G空間情報センターの東京都23区の3D都市モデルのページを開き、[FBX]の部分からダウンロードします(図11-2)。
【メモ】
FBX形式ファイルのダウンロード方法は、Unityの場合と同じです。「9.2.1 FBX形式ファイルのダウンロード」も併せて参照してください。
【3D都市モデル(Project PLATEAU)東京都23区】
https://www.geospatial.jp/ckan/dataset/plateau-tokyo23ku
ダウンロードしたファイルを展開すると、次の構造のファイルが得られます。
13100_tokyo23-ku_2020_fbx_3_op
├─13100_indexmap_op.pdf
├─bldg
│ ├─lod1
│ │ ├─53392546_bldg_6677.fbx
│ │ │ …略…
│ └─lod2
│ │ ├─53392546_bldg_6677.fbx
│ │ │ …略…
├─brid
│ ├─53392650_brid_6677.fbx
│ │ …略…
├─dem
│ ├─533925_dem_6677.fbx
│ │ …略…
└─tran
│ ├─533925_tran_6677.fbx
└─metadata
└fbx_13100_2020_metadata_op.xml
以下の例では、東京都庁周辺の建築物が含まれる、3次メッシュコード「53394525」に該当する次のファイルを扱います。

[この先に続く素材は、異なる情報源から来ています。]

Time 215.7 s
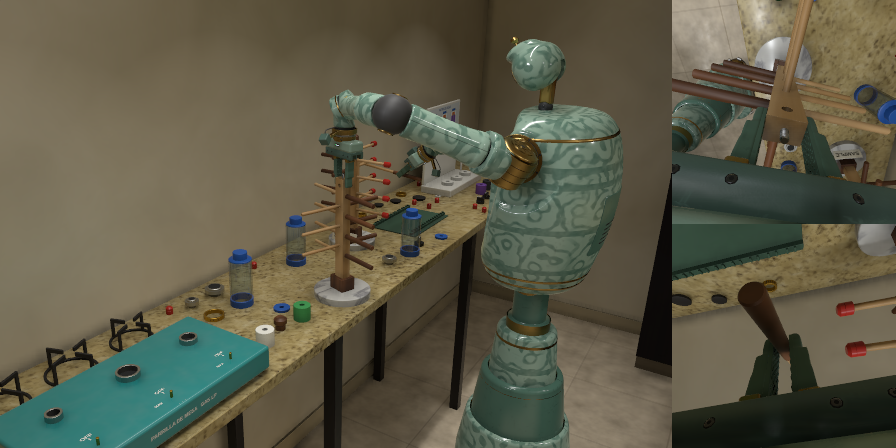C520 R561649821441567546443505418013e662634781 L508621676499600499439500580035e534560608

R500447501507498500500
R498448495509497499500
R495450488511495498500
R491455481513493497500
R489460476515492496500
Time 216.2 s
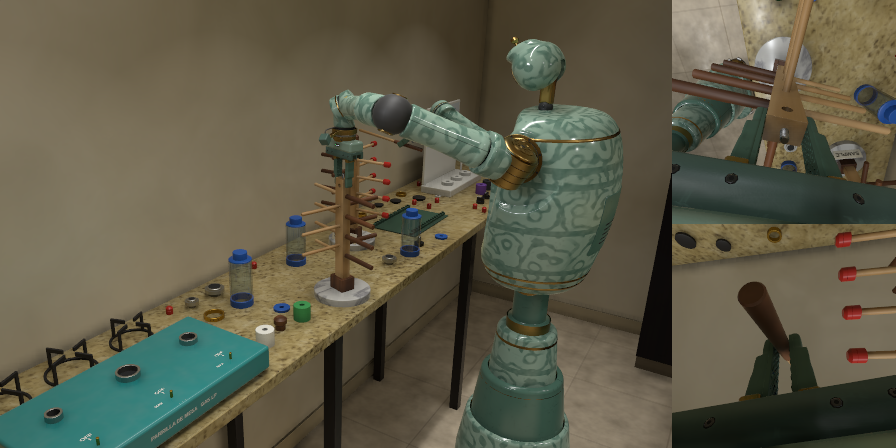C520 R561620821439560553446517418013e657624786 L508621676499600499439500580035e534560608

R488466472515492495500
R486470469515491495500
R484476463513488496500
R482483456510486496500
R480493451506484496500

LOD1の場合:bldg/lod1/53394525_bldg_6677.fbx
LOD2の場合:bldg/lod2/53394525_bldg_6677.fbx
11.2.2 _ FBXファイルをTouchDesignerに配置する
3D都市モデルを使うには、TouchDesignerにFBXファイルをドラッグ&ドロップします。すると、「FBX COMP」というオペレータとして配置されます。オペレータには、そのプレビュー画像が表示されます(図11-3)。

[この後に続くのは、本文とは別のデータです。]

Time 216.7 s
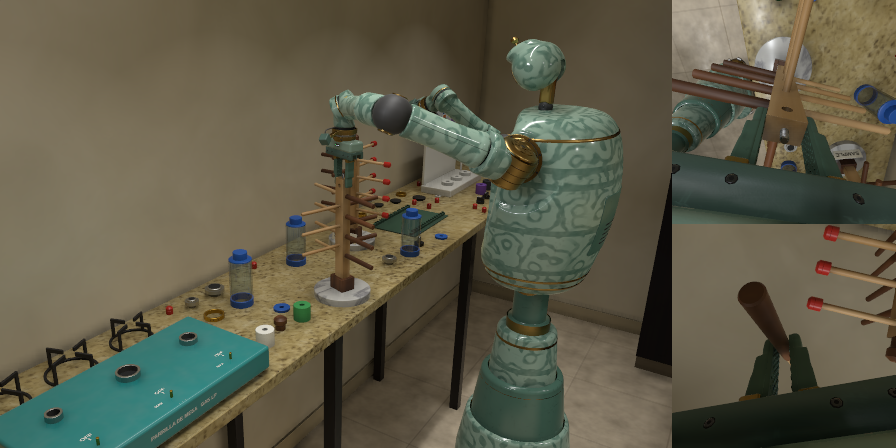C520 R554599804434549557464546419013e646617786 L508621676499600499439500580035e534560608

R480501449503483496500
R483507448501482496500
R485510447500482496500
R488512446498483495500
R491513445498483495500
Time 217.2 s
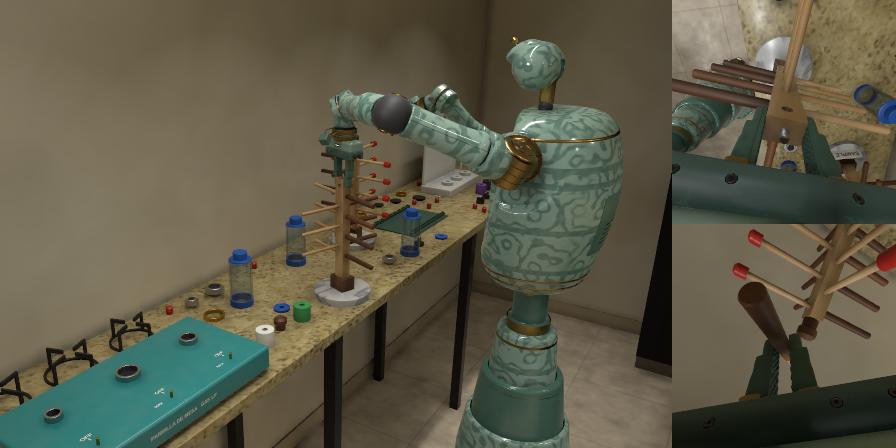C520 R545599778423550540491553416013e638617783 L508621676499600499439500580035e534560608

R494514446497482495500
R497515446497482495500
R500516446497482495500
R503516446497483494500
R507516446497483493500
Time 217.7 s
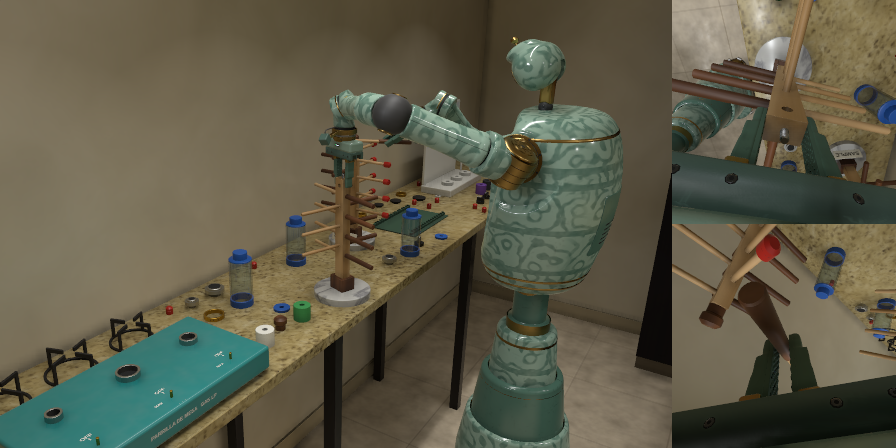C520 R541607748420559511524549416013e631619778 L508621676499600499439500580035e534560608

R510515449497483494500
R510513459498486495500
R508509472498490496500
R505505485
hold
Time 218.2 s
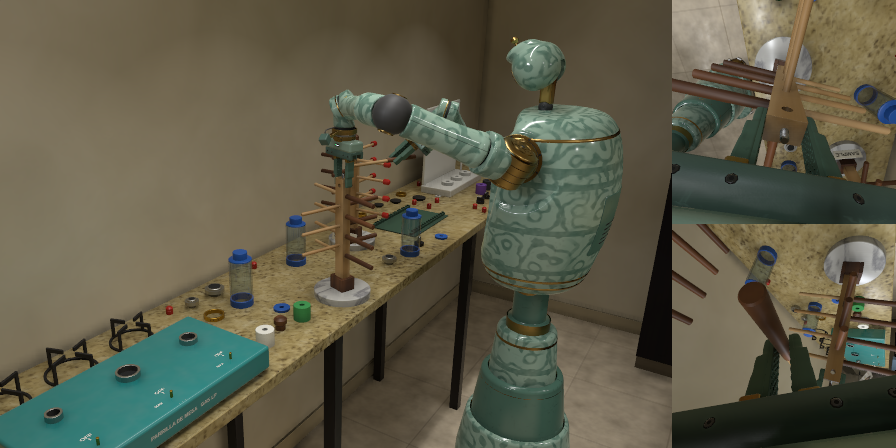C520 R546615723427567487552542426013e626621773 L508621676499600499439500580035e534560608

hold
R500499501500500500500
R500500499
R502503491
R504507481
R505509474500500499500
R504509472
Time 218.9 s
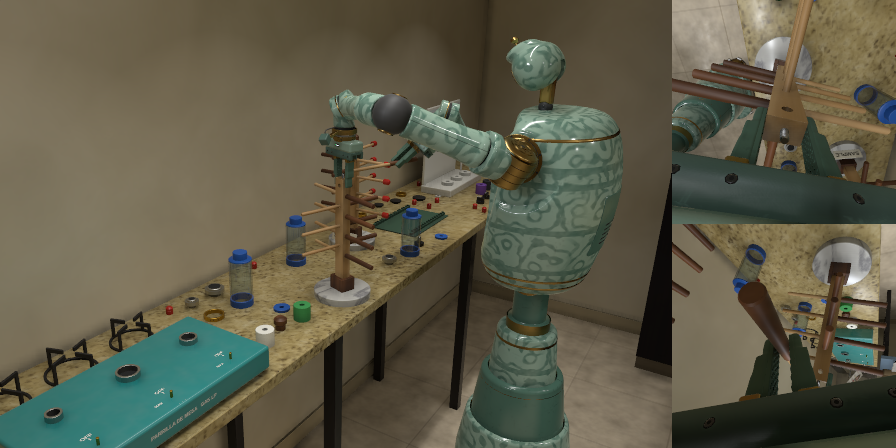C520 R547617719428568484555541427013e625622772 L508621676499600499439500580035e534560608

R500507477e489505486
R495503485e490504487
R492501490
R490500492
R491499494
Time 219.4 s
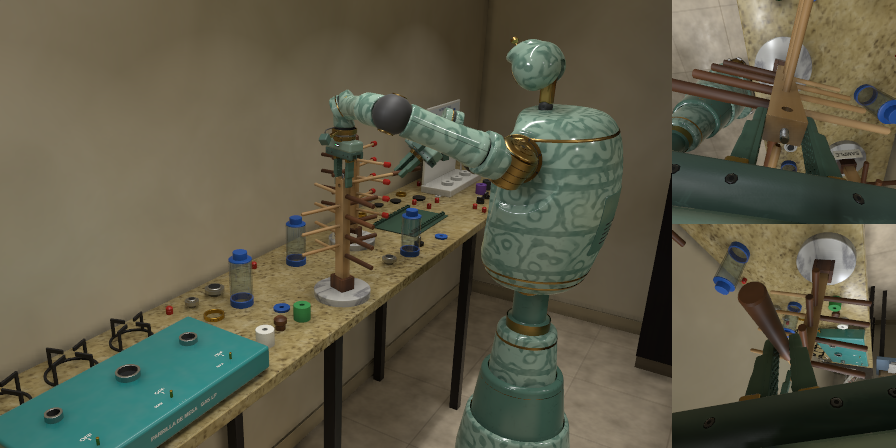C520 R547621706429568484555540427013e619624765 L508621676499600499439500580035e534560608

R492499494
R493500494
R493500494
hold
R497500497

LOD1とLOD2とで少し操作が違うので、まずは、LOD1の場合について説明します。LOD1のFBXファイル(bldg/lod1/53394525_bldg_6677.fbx)を配置すると、図11-3のようになります。
コラム:OBJ形式の読み込み
OBJ形式のファイルも、同様にして読み込めます。LOD2のようなテクスチャ付きのデータはFBXで読み込むことを推奨しますが、メッシュデータを音に合わせて動かしたり、街のワイヤーフレーム表現をする場合は、LOD1のデータをOBJ形式で読み込むのがおすすめです。OBJ形式のほうが、メッシュデータへのアクセスが容易で加工もしやすいためです。
11.2.3 _ 向きと位置をそろえる
図11-3のプレビューを見るとわかりますが、FBX形式は、平面直角座標系に変換されているため、上から見た図として表示されます。また原点は地域ごとに異なり、原点と建築物との距離が遠く、このままレンダリングするとカメラの範囲外になることもあります。
そこでFBX COMPを調整して、原点を建築物全体の中央に設定します。そして向きもX軸方向に90度回転させ、横から見た向きに変更します。
[1]FBX COMPのメッシュ構造を確認する
FBX COMPは、内部にいくつかのオペレータを内包しており、ダブルクリックすると、その中身を確認できます。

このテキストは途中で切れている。